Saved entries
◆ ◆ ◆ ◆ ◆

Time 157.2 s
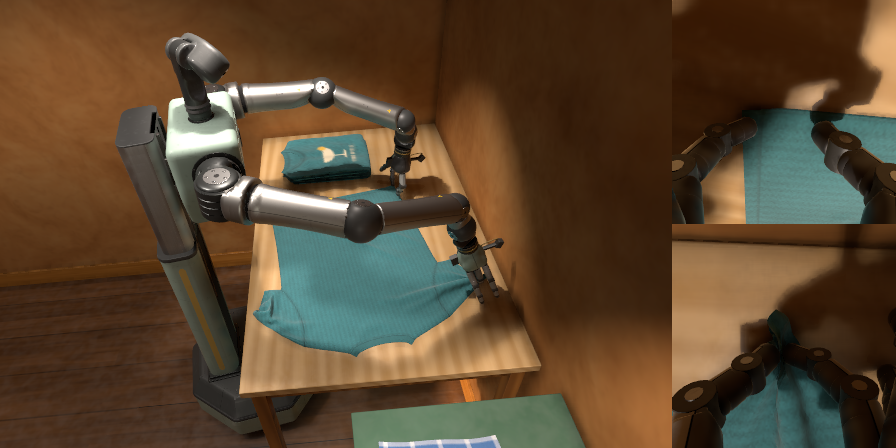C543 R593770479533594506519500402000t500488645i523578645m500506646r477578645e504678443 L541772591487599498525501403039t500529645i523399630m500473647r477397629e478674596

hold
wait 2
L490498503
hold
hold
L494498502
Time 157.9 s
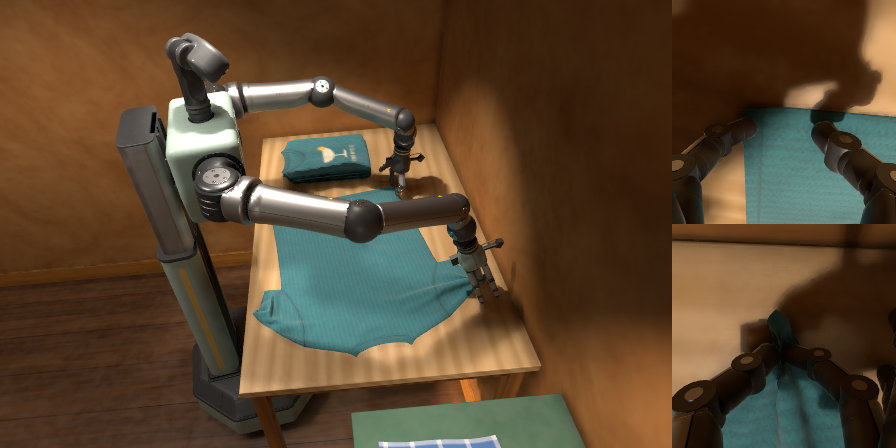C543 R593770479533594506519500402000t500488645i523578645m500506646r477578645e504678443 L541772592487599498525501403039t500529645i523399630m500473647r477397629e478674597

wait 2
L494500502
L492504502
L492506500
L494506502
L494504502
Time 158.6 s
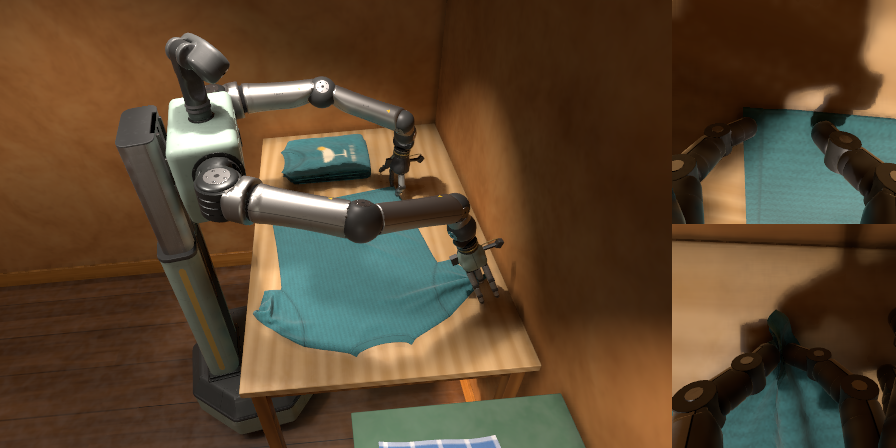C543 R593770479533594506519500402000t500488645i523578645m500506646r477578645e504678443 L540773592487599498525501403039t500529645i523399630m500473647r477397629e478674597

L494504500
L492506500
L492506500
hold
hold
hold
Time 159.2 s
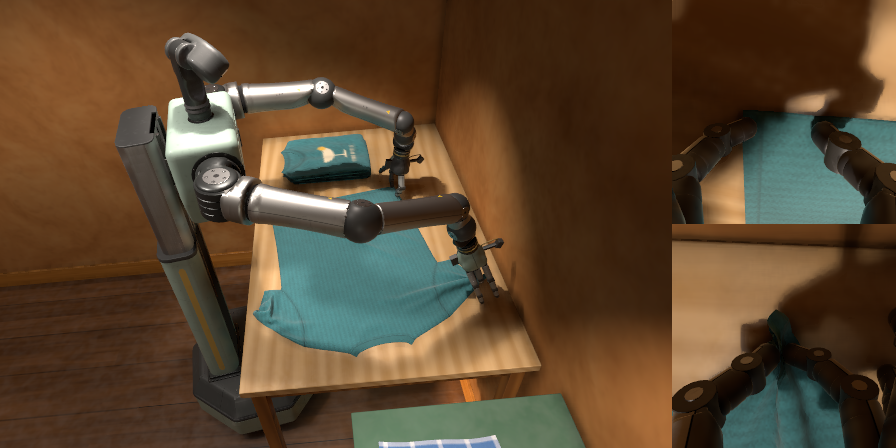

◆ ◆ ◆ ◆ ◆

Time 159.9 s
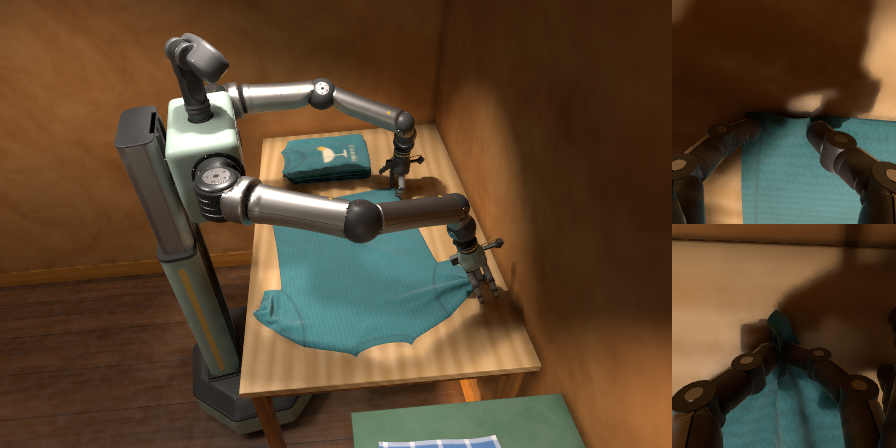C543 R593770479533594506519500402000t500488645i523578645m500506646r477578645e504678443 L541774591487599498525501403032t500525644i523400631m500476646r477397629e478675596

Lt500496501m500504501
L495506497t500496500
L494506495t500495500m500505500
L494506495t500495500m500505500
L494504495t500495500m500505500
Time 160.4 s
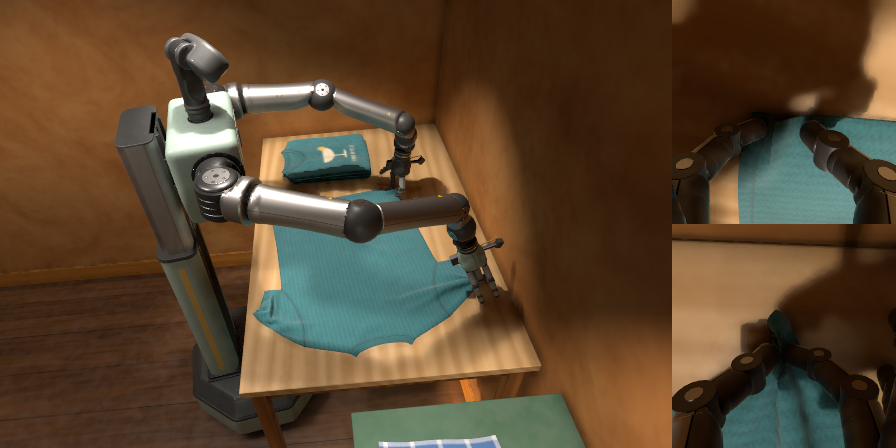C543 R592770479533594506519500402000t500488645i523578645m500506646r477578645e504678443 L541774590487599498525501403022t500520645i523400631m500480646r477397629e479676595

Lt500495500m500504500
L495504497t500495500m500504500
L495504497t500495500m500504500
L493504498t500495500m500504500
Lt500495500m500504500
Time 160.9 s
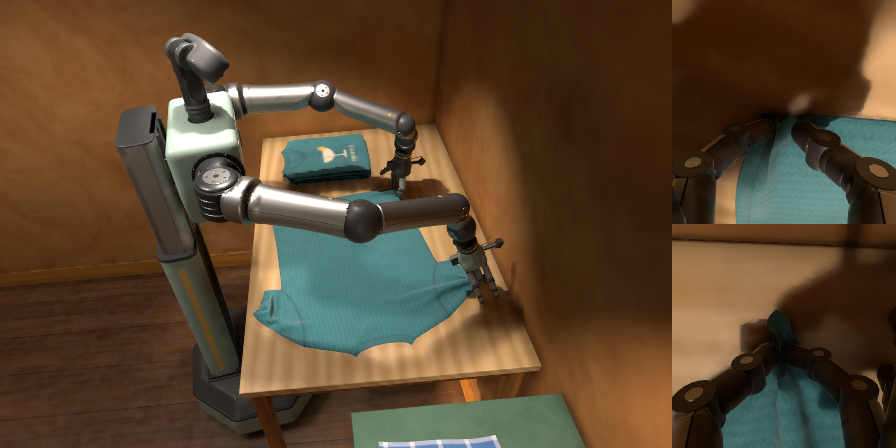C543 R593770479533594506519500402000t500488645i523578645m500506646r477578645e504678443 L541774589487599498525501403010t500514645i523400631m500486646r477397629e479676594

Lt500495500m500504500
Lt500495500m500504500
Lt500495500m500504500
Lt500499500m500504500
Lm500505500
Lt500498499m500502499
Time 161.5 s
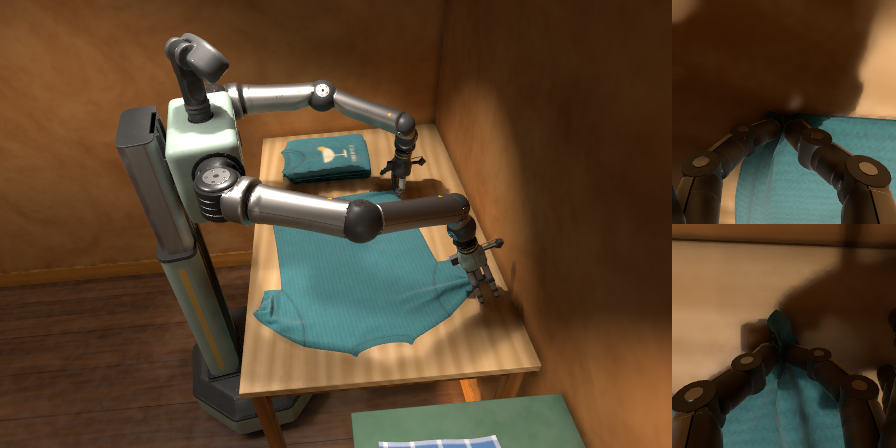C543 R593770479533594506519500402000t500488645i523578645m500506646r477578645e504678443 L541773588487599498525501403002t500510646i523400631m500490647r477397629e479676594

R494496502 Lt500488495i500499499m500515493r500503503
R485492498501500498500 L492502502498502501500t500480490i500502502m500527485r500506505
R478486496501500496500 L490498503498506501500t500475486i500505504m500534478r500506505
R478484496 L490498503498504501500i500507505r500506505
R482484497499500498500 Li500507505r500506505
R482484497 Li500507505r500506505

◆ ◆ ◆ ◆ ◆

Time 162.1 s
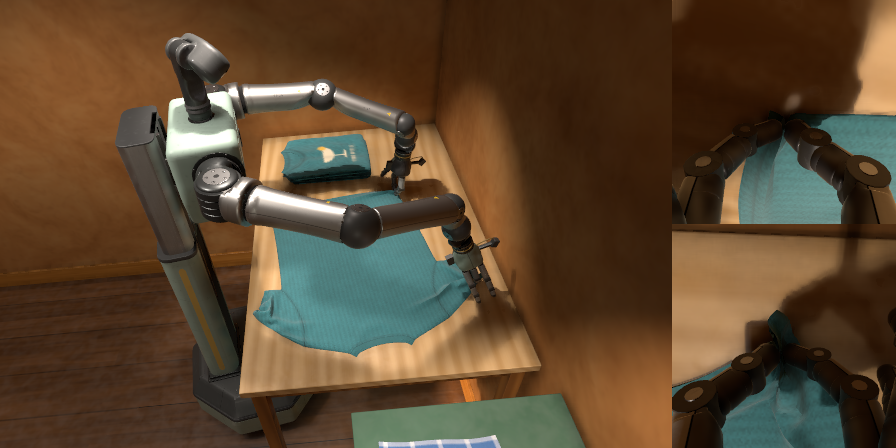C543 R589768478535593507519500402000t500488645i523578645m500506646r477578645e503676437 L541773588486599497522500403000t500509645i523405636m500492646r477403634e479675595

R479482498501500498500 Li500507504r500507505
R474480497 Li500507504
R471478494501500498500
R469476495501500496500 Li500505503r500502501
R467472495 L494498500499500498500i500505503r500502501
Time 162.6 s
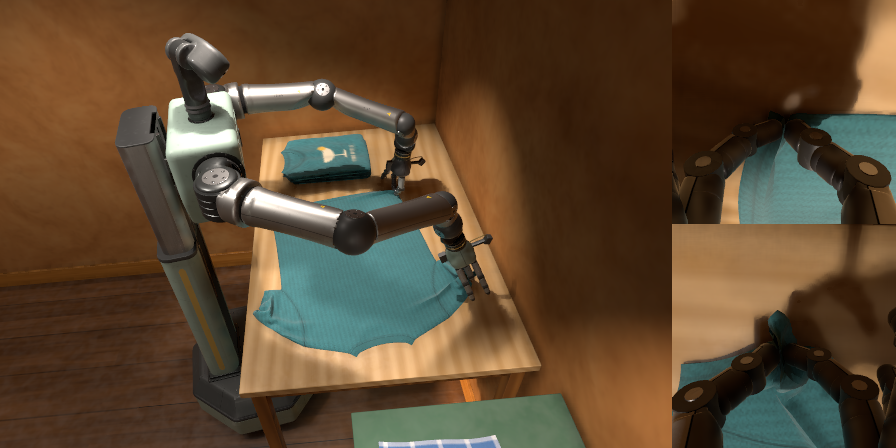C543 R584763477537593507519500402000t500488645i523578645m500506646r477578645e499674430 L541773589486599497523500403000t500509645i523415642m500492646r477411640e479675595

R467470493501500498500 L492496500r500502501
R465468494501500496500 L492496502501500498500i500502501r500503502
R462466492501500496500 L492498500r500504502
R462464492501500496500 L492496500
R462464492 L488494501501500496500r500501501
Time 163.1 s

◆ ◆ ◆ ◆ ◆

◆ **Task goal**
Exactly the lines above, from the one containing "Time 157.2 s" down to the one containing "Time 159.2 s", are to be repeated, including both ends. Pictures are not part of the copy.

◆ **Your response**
Time 157.2 s
C543 R593770479533594506519500402000t500488645i523578645m500506646r477578645e504678443 L541772591487599498525501403039t500529645i523399630m500473647r477397629e478674596

hold
wait 2
L490498503
hold
hold
L494498502
Time 157.9 s
C543 R593770479533594506519500402000t500488645i523578645m500506646r477578645e504678443 L541772592487599498525501403039t500529645i523399630m500473647r477397629e478674597

wait 2
L494500502
L492504502
L492506500
L494506502
L494504502
Time 158.6 s
C543 R593770479533594506519500402000t500488645i523578645m500506646r477578645e504678443 L540773592487599498525501403039t500529645i523399630m500473647r477397629e478674597

L494504500
L492506500
L492506500
hold
hold
hold
Time 159.2 s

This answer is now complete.